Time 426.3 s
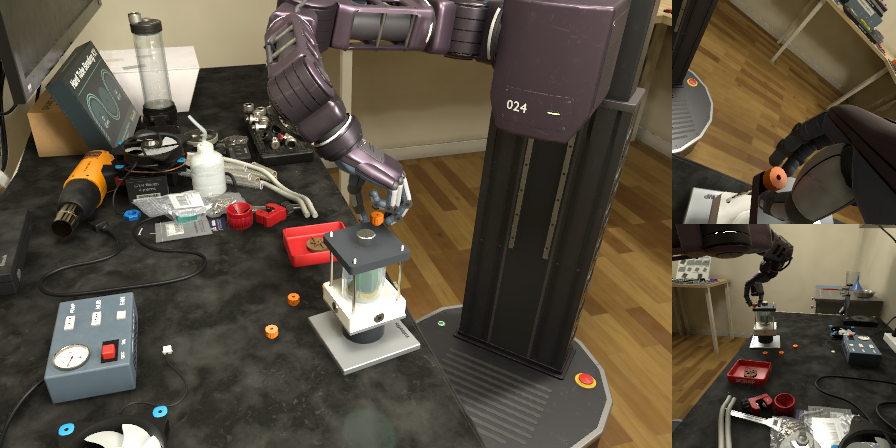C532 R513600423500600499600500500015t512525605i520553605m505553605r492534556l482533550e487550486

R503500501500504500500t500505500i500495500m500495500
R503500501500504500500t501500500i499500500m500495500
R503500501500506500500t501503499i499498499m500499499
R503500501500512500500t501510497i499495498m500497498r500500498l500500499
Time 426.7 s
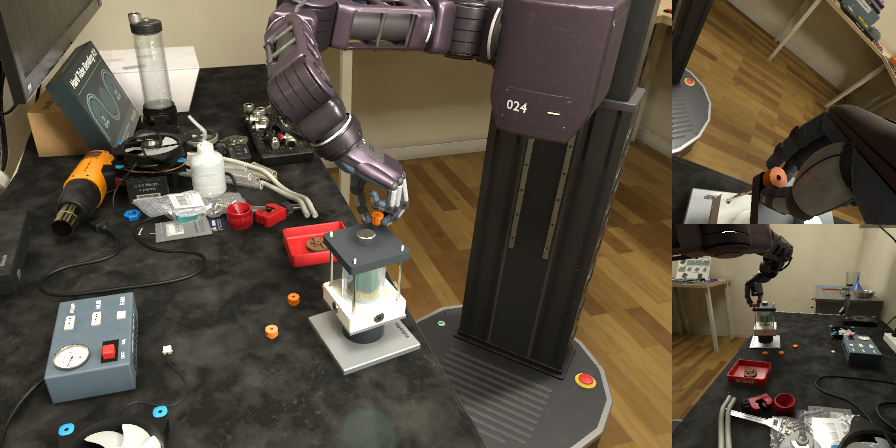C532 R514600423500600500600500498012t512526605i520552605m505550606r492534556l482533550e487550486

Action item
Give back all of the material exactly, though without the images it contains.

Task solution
Time 426.3 s
C532 R513600423500600499600500500015t512525605i520553605m505553605r492534556l482533550e487550486

R503500501500504500500t500505500i500495500m500495500
R503500501500504500500t501500500i499500500m500495500
R503500501500506500500t501503499i499498499m500499499
R503500501500512500500t501510497i499495498m500497498r500500498l500500499
Time 426.7 s
C532 R514600423500600500600500498012t512526605i520552605m505550606r492534556l482533550e487550486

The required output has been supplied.